A gradual harmonisation of company, labour and capital taxation should be pursued. The Franco-German partnership may, in this respect, act as a laboratory.
The third means of action is investment
The monitoring group welcomes the projected increase of the capacity to intervene and the duration of the European fund for strategic investments (EFSI). In respect of its meaning, this measure must be complemented by a broad European debate on the removal of regulatory investment barriers.
This is achieved in particular by the completion of an EU capital markets project, insisting on the use of individual savings, highlighting sustainable funding in favour of investment in green technologies or the encouragement of the development of financial technologies or FinTech, whether this concerns online payment or factoring or participative funding, with the creation of an adapted European framework, ensuring the protection of key players.
In addition, it is considered essential that European public investment is in the interests of the creation of ecosystems, just like Silicon Valley, bringing together businesses, universities and financial and research centres. These ecosystems should be networked. The creation of an extraterritorial European company statute is desirable, as well as the coordination of university research programmes. The European ecosystem network must also be associated with a European network of Makerspaces or digital production workshops. This would enable the sharing of manufacturing tools and skills with a view to launching projects or building prototypes.
The European Union is mainly focused on consumer protection and, with the financial crisis, on the regulation of the financial markets, without addressing the administrative difficulties that European companies may be confronted with, particularly smaller companies. These face an overlapping of European standards, sometimes involving their timely application. There is therefore a need to encourage the drafting of a European business code, consolidating the existing rules into a single structured and comprehensive document.
On an institutional level, in order to measure the progress achieved in favour of the development of the internal market and the promotion of a real European industrial policy, the European semester needs to be given a pillar dedicated to a single market and to carry out regular monitoring (promotion of European industrial objectives, the identification of obstacles and assessment, on the basis of quantitative and qualitative indicators, recommendations).
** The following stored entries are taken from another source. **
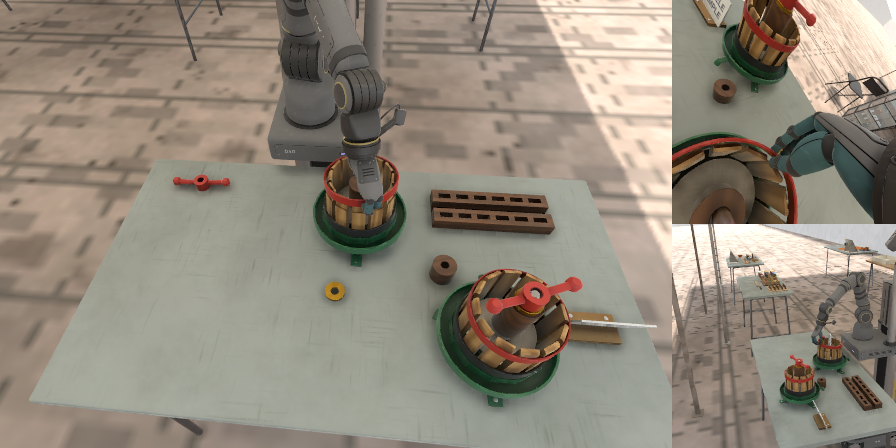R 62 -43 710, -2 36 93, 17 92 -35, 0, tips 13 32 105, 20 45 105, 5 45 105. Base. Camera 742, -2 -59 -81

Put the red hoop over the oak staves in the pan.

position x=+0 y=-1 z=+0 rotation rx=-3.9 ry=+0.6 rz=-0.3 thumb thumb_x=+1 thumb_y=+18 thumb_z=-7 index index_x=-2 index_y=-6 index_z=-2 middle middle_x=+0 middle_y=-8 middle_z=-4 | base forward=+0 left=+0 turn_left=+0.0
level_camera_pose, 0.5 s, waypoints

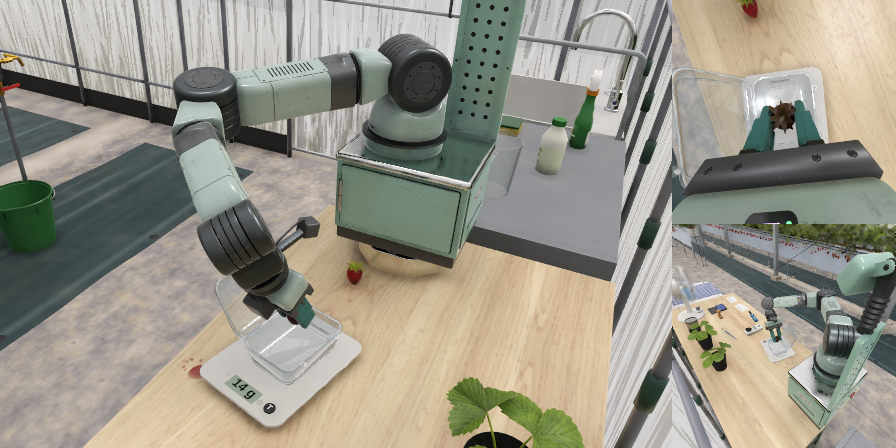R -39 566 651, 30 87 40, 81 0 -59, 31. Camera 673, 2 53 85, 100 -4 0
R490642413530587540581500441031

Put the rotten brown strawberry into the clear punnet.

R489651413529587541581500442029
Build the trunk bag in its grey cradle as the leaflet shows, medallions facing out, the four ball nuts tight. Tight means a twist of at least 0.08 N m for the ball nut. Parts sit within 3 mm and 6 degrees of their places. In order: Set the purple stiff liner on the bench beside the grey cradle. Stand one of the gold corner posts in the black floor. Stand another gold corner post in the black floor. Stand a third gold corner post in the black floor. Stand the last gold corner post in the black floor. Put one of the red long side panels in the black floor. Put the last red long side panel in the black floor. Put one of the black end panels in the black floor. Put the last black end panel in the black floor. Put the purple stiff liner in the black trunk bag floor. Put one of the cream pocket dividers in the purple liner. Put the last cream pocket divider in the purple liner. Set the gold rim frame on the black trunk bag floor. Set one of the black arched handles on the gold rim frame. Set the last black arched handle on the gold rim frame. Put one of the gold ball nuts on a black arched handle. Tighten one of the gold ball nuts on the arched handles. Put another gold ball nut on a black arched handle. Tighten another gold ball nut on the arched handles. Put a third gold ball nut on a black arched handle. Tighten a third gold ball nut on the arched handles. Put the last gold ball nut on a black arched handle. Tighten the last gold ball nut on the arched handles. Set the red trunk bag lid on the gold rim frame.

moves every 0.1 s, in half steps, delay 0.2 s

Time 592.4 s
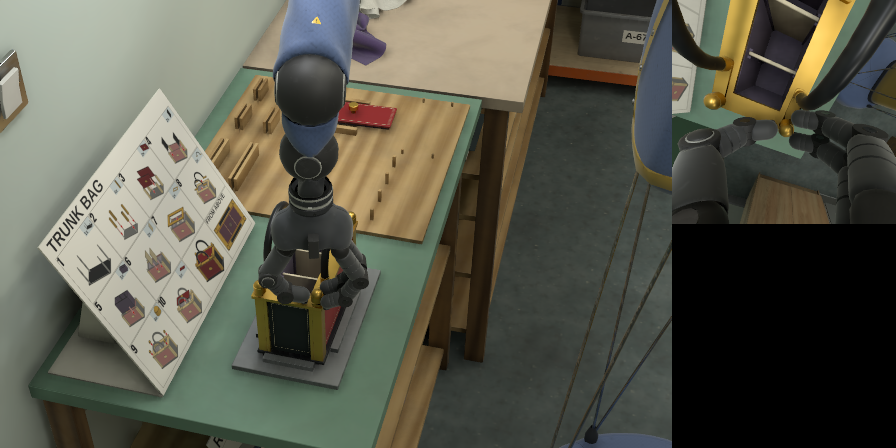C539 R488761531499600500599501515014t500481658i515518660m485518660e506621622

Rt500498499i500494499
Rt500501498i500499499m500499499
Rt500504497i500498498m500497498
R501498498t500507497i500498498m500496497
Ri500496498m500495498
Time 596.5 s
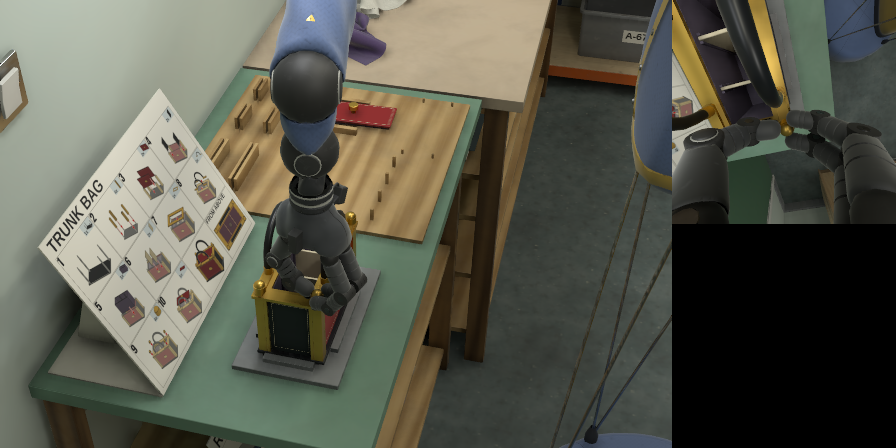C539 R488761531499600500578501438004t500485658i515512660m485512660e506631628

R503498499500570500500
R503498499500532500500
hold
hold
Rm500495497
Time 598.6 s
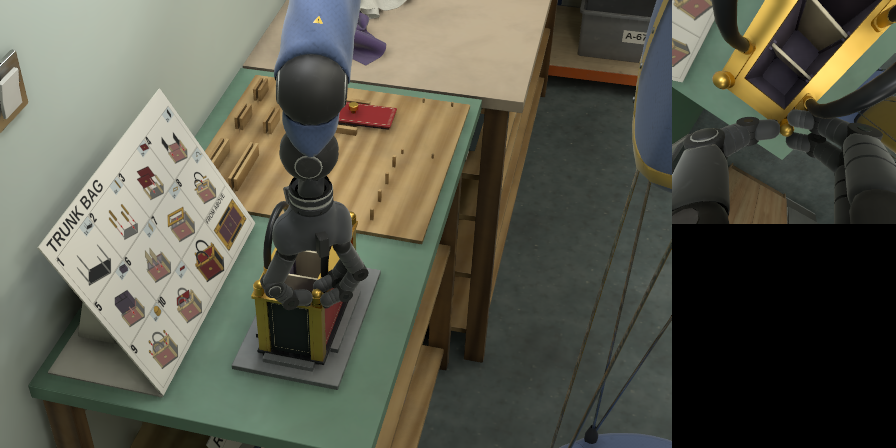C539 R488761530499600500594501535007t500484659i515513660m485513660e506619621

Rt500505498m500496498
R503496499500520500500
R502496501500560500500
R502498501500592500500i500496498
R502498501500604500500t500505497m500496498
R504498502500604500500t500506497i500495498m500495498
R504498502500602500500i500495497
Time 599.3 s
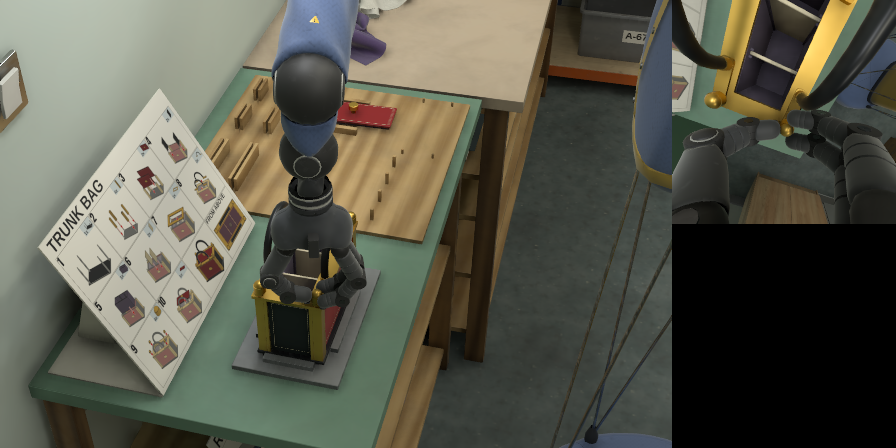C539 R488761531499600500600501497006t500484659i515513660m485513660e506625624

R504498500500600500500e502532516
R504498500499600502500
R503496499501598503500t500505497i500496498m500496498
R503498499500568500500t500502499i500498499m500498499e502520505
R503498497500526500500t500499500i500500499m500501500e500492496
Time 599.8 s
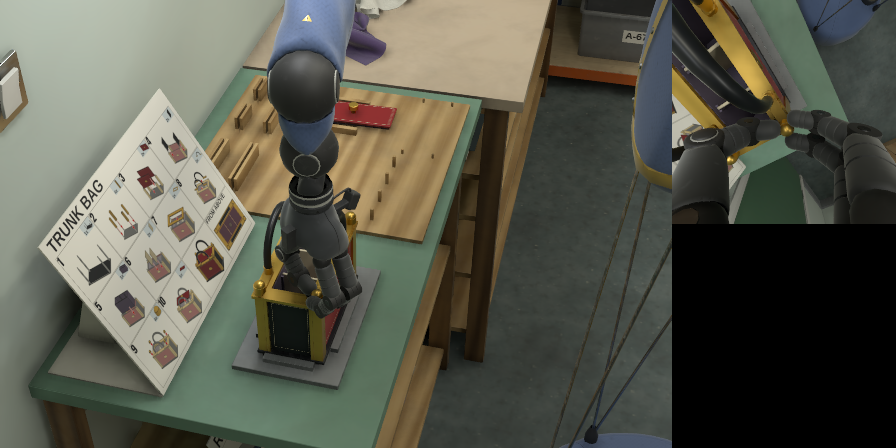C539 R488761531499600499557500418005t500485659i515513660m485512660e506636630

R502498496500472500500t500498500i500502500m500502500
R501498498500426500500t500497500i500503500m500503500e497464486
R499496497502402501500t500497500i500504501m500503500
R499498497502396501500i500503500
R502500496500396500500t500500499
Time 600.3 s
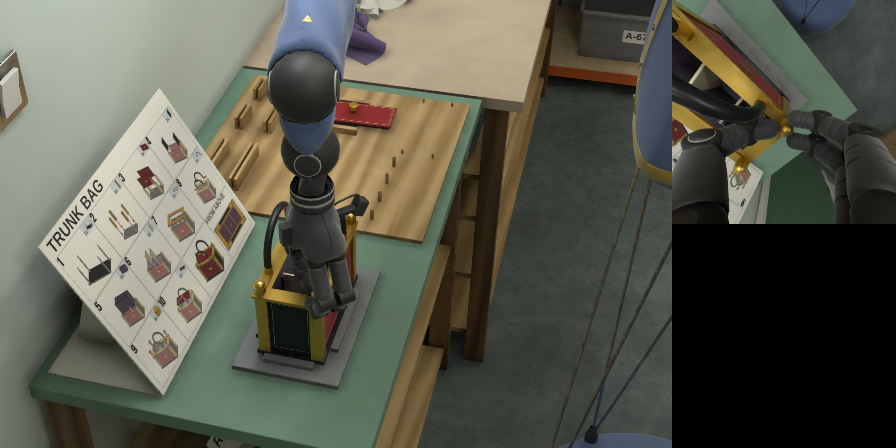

The system should be above all an incentive-based system.
Recommendations for a competitive Europe
1. Building the European digital sector
Successfully completing the digital single market in all its forms and reinforcing its third pillar in favour of the emergence, on an international level, of European players.
Setting up a European innovation Council;
Supporting a Europe that asserts its digital sovereignty, which protects and standardises, which strengthens its cybersecurity and which has an impact on global Internet governance.
2. Building the European Energy Union:
Promoting the European Energy Union particularly in its diplomatic dimension, by better coordinating the initiatives of the member states, in accordance with the principle of subsidiarity;
Maintaining a leading role to cope with climate change by contributing to the development of future technologies;
Safeguarding the global issues of economic, social and environmental balances of the energy sector to protect the citizen and consumer from excessive fluctuations in price.
3. Rebuilding the competitiveness policy
Putting in place a competitiveness policy to support an industrial revitalization in Europe;
Progressing towards tax convergence starting with the Franco-German framework;
Consolidating the European investment dynamic and, in particular, creating a European ecosystem network to support innovation, growth and employment and considering the creation of a European extraterritorial business statute;
Adopting a European business code, consolidating the existing EU rules;
Establishing an "internal market" pillar within the European semester in order to measure progress in favour of its enhancement.
The exit of the United Kingdom from the European Union constitutes an undeniable opportunity for reasserting the political project that underlies the euro. It is worth recalling at this point that the treaties have stipulated that all of the States will over the long term join the eurozone. Article 3, paragraph 4, of the Treaty of the European Union thus provides that "The Union shall establish an economic and monetary union whose currency is the euro". Until now only two States had an exemption: Denmark and the United Kingdom. The other member states joined the single currency as soon as they had fulfilled the convergence criteria8(*).
The economic and monetary Union was initially based on a clear division of tasks. The Central European Bank, independent and in charge of the monetary policy, should stabilise the zone in the event of an economic shock affecting all member states in the same manner (asymmetric shock). In the event of a local crisis (asymmetric shock), the States are free to act through a budgetary policy, within the limits of the Stability and Growth Pact (public deficit below 3% of the GDP and debt below 60% of GDP). Member states should therefore ensure, via countercyclical policies, that they develop their emergency preparedness. This condition has not however been completely adhered to by the member States.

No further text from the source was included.